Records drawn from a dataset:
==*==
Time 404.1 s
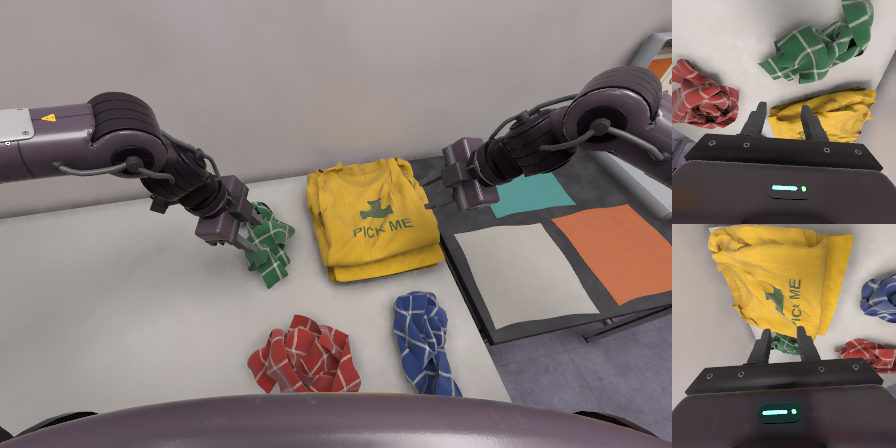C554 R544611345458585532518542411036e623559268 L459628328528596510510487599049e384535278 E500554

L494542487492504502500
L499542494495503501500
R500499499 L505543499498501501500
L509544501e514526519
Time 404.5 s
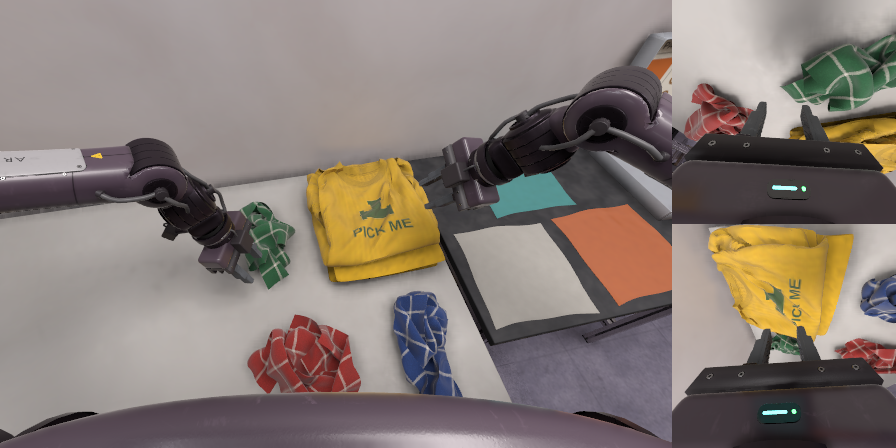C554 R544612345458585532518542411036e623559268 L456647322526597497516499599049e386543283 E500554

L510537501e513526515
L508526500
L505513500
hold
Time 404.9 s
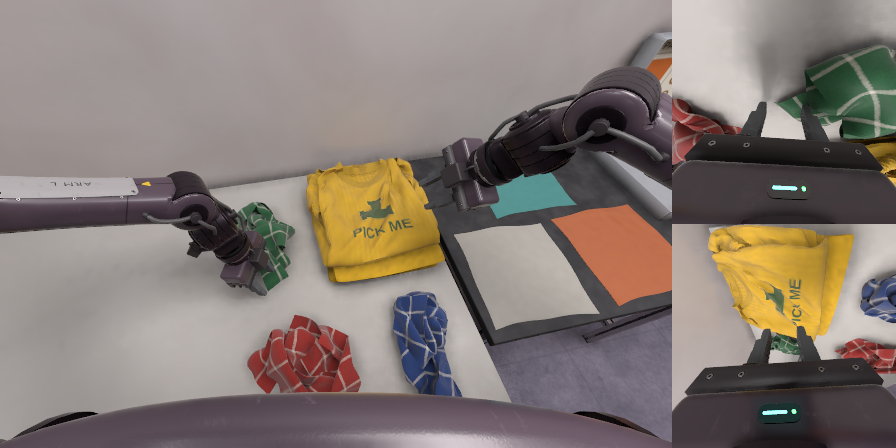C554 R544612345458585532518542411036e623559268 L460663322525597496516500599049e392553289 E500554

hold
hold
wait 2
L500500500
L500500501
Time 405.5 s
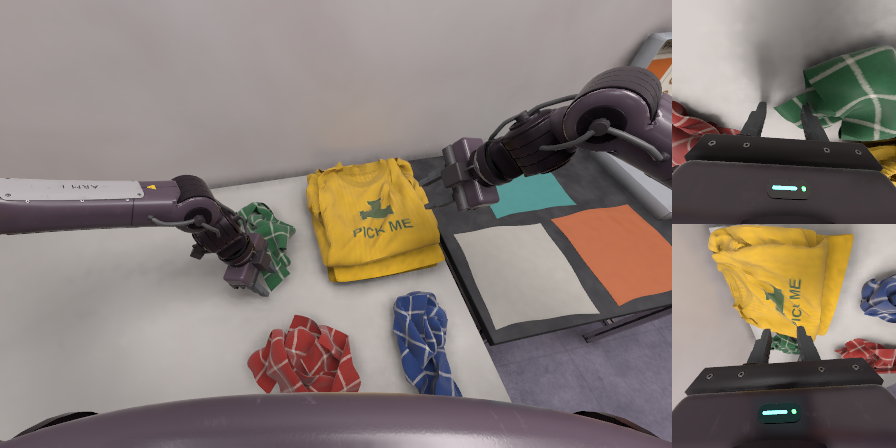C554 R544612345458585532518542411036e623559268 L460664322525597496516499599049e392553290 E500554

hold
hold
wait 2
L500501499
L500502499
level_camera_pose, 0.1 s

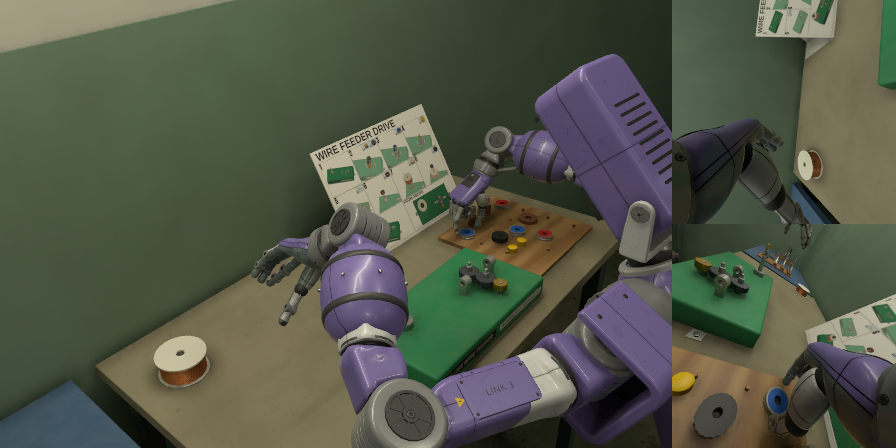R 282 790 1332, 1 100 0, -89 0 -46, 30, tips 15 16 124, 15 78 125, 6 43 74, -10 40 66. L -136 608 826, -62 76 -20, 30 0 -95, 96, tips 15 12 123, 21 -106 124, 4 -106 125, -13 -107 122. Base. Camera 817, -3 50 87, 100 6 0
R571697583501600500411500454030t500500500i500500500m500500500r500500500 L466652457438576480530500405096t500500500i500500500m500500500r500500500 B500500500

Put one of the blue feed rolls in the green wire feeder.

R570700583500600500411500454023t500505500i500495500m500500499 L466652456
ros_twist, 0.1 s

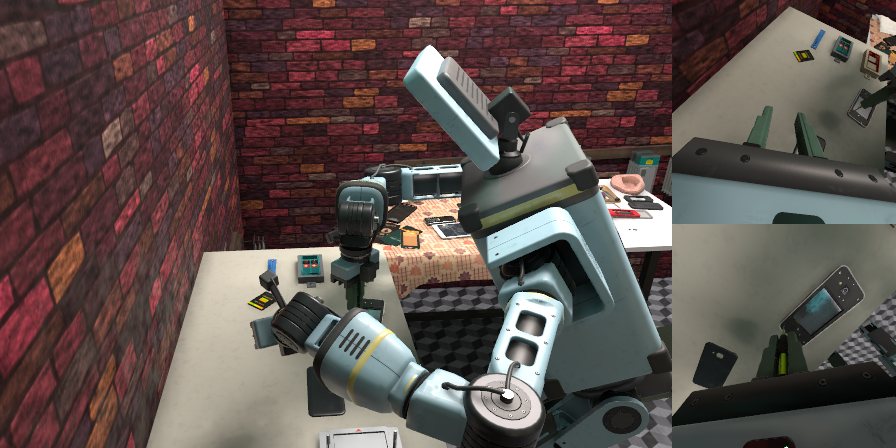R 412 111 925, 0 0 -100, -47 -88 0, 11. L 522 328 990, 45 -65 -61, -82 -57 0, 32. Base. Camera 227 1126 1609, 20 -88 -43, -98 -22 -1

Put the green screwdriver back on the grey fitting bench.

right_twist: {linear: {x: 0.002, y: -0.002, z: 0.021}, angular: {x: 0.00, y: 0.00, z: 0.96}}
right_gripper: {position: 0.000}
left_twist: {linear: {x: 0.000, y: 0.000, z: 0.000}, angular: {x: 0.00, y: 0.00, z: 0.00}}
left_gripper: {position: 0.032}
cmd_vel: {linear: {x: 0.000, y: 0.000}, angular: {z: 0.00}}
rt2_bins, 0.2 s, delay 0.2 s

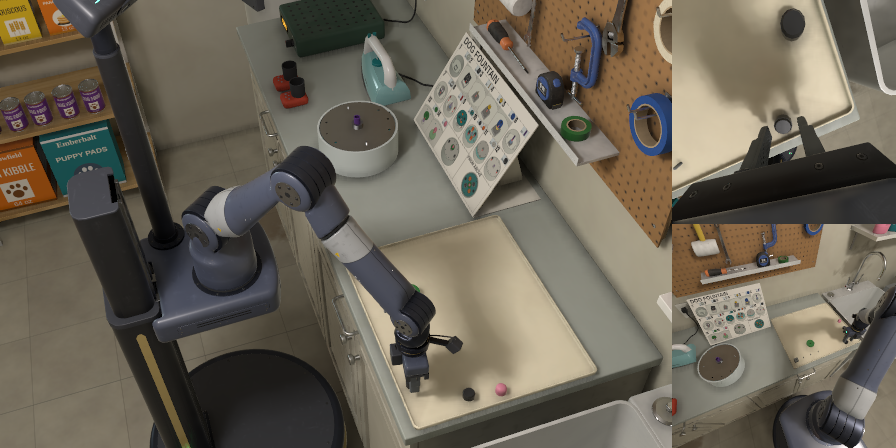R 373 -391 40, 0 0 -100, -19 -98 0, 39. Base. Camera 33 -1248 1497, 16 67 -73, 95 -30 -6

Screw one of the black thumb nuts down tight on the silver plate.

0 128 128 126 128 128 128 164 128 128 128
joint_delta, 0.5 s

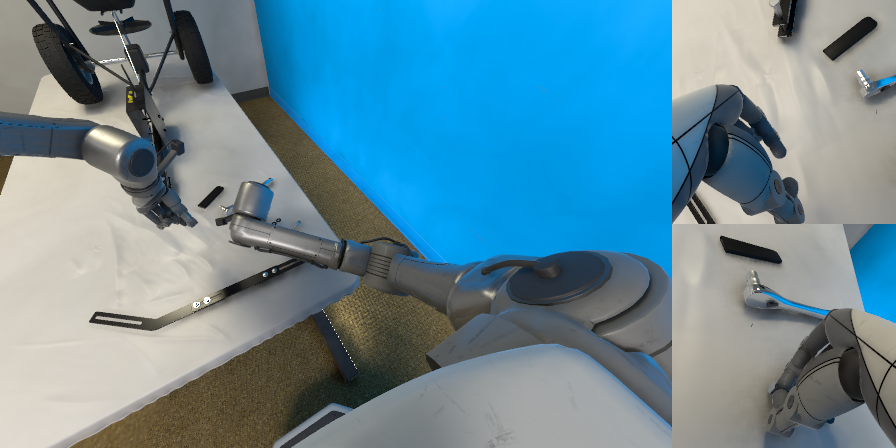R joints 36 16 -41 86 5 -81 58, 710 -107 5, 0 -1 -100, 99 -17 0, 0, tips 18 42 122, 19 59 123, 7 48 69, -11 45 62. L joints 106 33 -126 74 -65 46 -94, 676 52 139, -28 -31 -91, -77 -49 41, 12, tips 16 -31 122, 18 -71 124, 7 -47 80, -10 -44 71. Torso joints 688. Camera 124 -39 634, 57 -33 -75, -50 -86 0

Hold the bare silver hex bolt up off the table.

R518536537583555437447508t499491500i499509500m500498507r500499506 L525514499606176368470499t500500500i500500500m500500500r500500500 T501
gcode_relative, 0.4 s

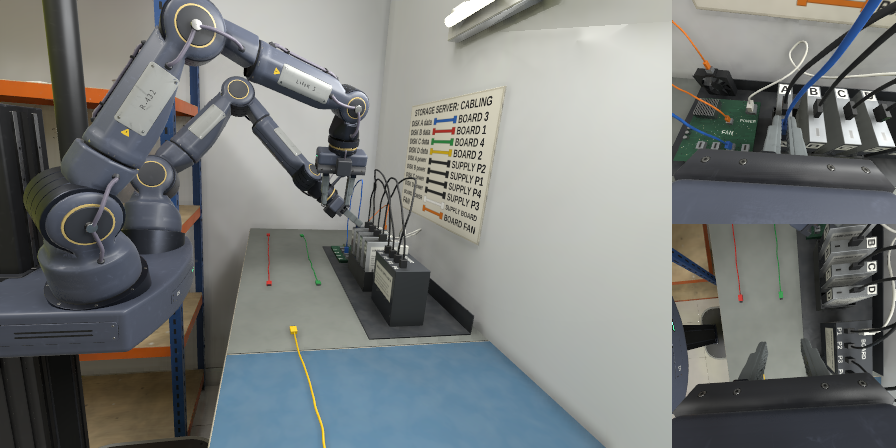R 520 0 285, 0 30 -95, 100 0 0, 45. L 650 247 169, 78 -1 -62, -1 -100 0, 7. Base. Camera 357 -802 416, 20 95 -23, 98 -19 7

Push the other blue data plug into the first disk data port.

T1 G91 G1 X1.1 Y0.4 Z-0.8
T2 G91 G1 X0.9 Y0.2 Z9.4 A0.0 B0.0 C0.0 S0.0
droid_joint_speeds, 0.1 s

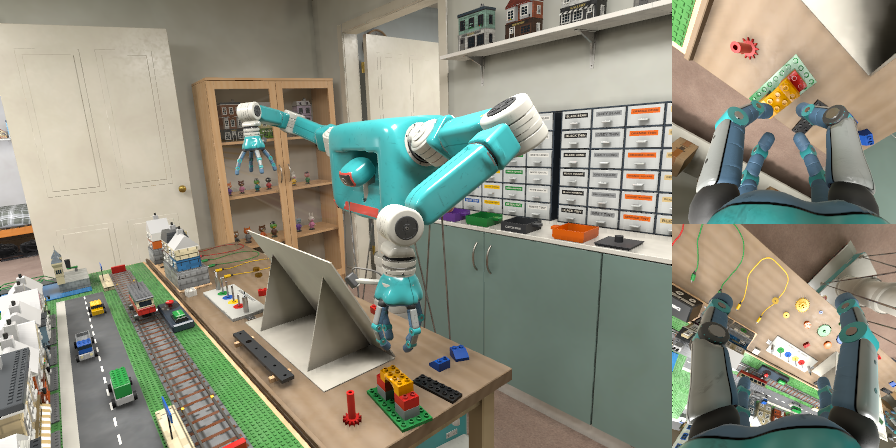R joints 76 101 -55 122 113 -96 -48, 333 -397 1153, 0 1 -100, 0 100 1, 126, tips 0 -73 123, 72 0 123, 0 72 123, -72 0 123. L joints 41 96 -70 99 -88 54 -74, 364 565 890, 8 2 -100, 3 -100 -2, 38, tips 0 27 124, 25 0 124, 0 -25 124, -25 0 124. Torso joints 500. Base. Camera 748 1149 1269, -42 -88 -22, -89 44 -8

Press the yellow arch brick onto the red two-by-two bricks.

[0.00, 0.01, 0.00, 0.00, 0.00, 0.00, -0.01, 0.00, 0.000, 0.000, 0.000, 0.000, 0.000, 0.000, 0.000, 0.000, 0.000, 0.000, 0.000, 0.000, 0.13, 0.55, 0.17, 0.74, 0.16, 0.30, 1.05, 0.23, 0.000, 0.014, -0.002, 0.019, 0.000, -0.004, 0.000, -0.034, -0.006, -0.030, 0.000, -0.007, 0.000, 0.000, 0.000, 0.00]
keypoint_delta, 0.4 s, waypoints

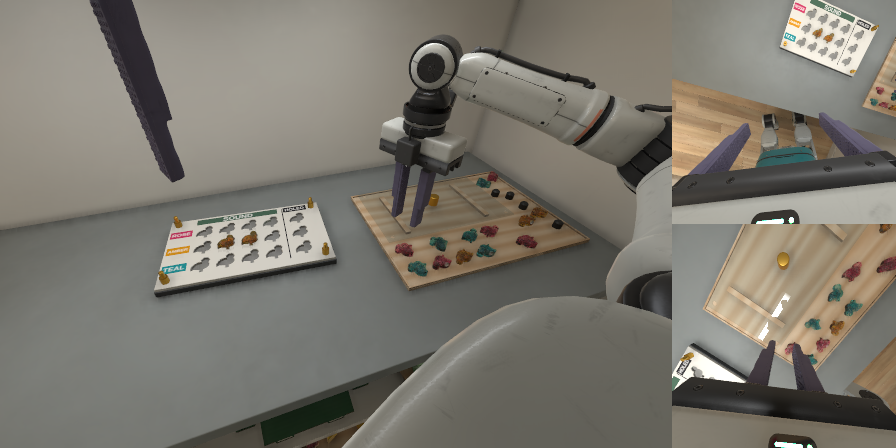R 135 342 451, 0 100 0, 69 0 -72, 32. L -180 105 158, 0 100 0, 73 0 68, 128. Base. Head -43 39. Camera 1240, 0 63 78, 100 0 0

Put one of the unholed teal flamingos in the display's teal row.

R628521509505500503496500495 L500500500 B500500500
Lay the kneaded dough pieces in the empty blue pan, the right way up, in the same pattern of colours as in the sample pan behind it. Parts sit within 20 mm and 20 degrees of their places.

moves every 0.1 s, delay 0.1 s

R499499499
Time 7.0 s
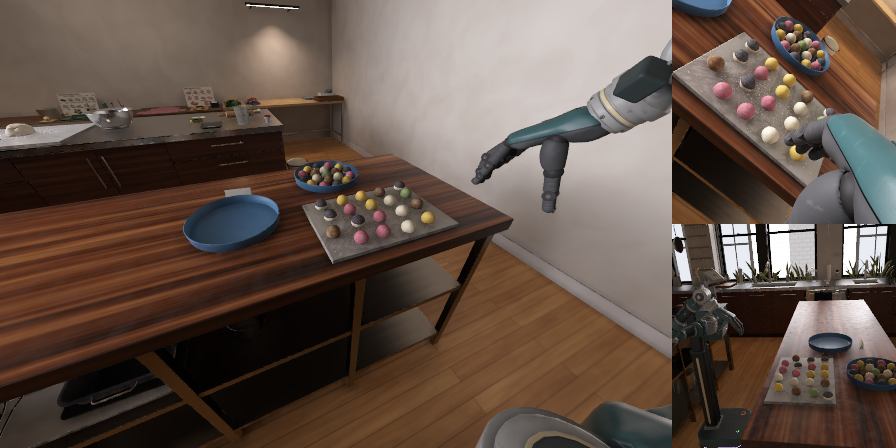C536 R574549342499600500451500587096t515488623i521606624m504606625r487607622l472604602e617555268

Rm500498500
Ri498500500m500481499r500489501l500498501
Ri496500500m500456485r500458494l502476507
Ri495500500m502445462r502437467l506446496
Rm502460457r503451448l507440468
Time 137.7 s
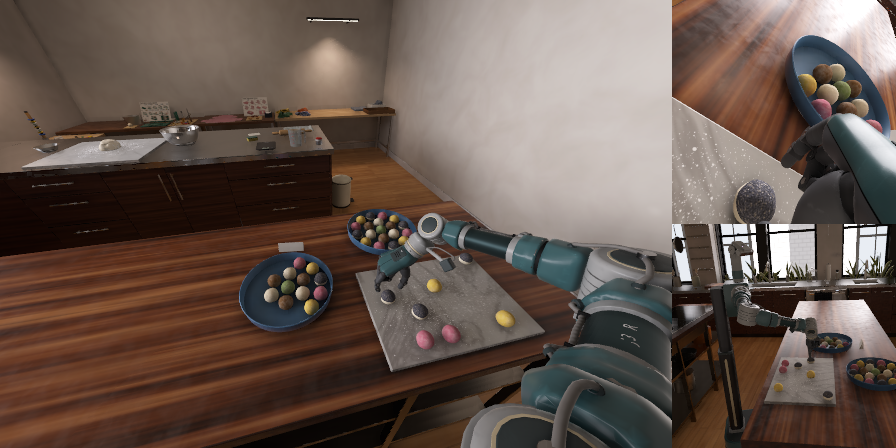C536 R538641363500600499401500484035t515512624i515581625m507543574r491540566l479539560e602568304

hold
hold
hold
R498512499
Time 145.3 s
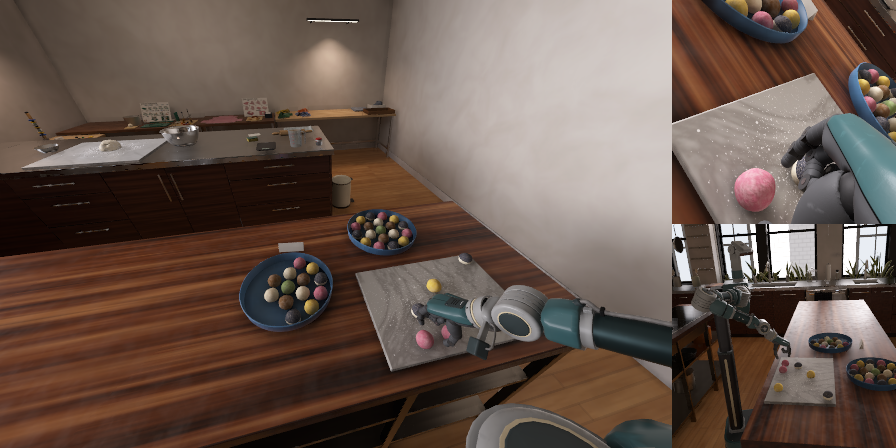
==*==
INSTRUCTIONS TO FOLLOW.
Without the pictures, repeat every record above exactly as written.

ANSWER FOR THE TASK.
Time 404.1 s
C554 R544611345458585532518542411036e623559268 L459628328528596510510487599049e384535278 E500554

L494542487492504502500
L499542494495503501500
R500499499 L505543499498501501500
L509544501e514526519
Time 404.5 s
C554 R544612345458585532518542411036e623559268 L456647322526597497516499599049e386543283 E500554

L510537501e513526515
L508526500
L505513500
hold
Time 404.9 s
C554 R544612345458585532518542411036e623559268 L460663322525597496516500599049e392553289 E500554

hold
hold
wait 2
L500500500
L500500501
Time 405.5 s
C554 R544612345458585532518542411036e623559268 L460664322525597496516499599049e392553290 E500554

hold
hold
wait 2
L500501499
L500502499
level_camera_pose, 0.1 s

R 282 790 1332, 1 100 0, -89 0 -46, 30, tips 15 16 124, 15 78 125, 6 43 74, -10 40 66. L -136 608 826, -62 76 -20, 30 0 -95, 96, tips 15 12 123, 21 -106 124, 4 -106 125, -13 -107 122. Base. Camera 817, -3 50 87, 100 6 0
R571697583501600500411500454030t500500500i500500500m500500500r500500500 L466652457438576480530500405096t500500500i500500500m500500500r500500500 B500500500

Put one of the blue feed rolls in the green wire feeder.

R570700583500600500411500454023t500505500i500495500m500500499 L466652456
ros_twist, 0.1 s

R 412 111 925, 0 0 -100, -47 -88 0, 11. L 522 328 990, 45 -65 -61, -82 -57 0, 32. Base. Camera 227 1126 1609, 20 -88 -43, -98 -22 -1

Put the green screwdriver back on the grey fitting bench.

right_twist: {linear: {x: 0.002, y: -0.002, z: 0.021}, angular: {x: 0.00, y: 0.00, z: 0.96}}
right_gripper: {position: 0.000}
left_twist: {linear: {x: 0.000, y: 0.000, z: 0.000}, angular: {x: 0.00, y: 0.00, z: 0.00}}
left_gripper: {position: 0.032}
cmd_vel: {linear: {x: 0.000, y: 0.000}, angular: {z: 0.00}}
rt2_bins, 0.2 s, delay 0.2 s

R 373 -391 40, 0 0 -100, -19 -98 0, 39. Base. Camera 33 -1248 1497, 16 67 -73, 95 -30 -6

Screw one of the black thumb nuts down tight on the silver plate.

0 128 128 126 128 128 128 164 128 128 128
joint_delta, 0.5 s

R joints 36 16 -41 86 5 -81 58, 710 -107 5, 0 -1 -100, 99 -17 0, 0, tips 18 42 122, 19 59 123, 7 48 69, -11 45 62. L joints 106 33 -126 74 -65 46 -94, 676 52 139, -28 -31 -91, -77 -49 41, 12, tips 16 -31 122, 18 -71 124, 7 -47 80, -10 -44 71. Torso joints 688. Camera 124 -39 634, 57 -33 -75, -50 -86 0

Hold the bare silver hex bolt up off the table.

R518536537583555437447508t499491500i499509500m500498507r500499506 L525514499606176368470499t500500500i500500500m500500500r500500500 T501
gcode_relative, 0.4 s

R 520 0 285, 0 30 -95, 100 0 0, 45. L 650 247 169, 78 -1 -62, -1 -100 0, 7. Base. Camera 357 -802 416, 20 95 -23, 98 -19 7

Push the other blue data plug into the first disk data port.

T1 G91 G1 X1.1 Y0.4 Z-0.8
T2 G91 G1 X0.9 Y0.2 Z9.4 A0.0 B0.0 C0.0 S0.0
droid_joint_speeds, 0.1 s

R joints 76 101 -55 122 113 -96 -48, 333 -397 1153, 0 1 -100, 0 100 1, 126, tips 0 -73 123, 72 0 123, 0 72 123, -72 0 123. L joints 41 96 -70 99 -88 54 -74, 364 565 890, 8 2 -100, 3 -100 -2, 38, tips 0 27 124, 25 0 124, 0 -25 124, -25 0 124. Torso joints 500. Base. Camera 748 1149 1269, -42 -88 -22, -89 44 -8

Press the yellow arch brick onto the red two-by-two bricks.

[0.00, 0.01, 0.00, 0.00, 0.00, 0.00, -0.01, 0.00, 0.000, 0.000, 0.000, 0.000, 0.000, 0.000, 0.000, 0.000, 0.000, 0.000, 0.000, 0.000, 0.13, 0.55, 0.17, 0.74, 0.16, 0.30, 1.05, 0.23, 0.000, 0.014, -0.002, 0.019, 0.000, -0.004, 0.000, -0.034, -0.006, -0.030, 0.000, -0.007, 0.000, 0.000, 0.000, 0.00]
keypoint_delta, 0.4 s, waypoints

R 135 342 451, 0 100 0, 69 0 -72, 32. L -180 105 158, 0 100 0, 73 0 68, 128. Base. Head -43 39. Camera 1240, 0 63 78, 100 0 0

Put one of the unholed teal flamingos in the display's teal row.

R628521509505500503496500495 L500500500 B500500500
Lay the kneaded dough pieces in the empty blue pan, the right way up, in the same pattern of colours as in the sample pan behind it. Parts sit within 20 mm and 20 degrees of their places.

moves every 0.1 s, delay 0.1 s

R499499499
Time 7.0 s
C536 R574549342499600500451500587096t515488623i521606624m504606625r487607622l472604602e617555268

Rm500498500
Ri498500500m500481499r500489501l500498501
Ri496500500m500456485r500458494l502476507
Ri495500500m502445462r502437467l506446496
Rm502460457r503451448l507440468
Time 137.7 s
C536 R538641363500600499401500484035t515512624i515581625m507543574r491540566l479539560e602568304

hold
hold
hold
R498512499
Time 145.3 s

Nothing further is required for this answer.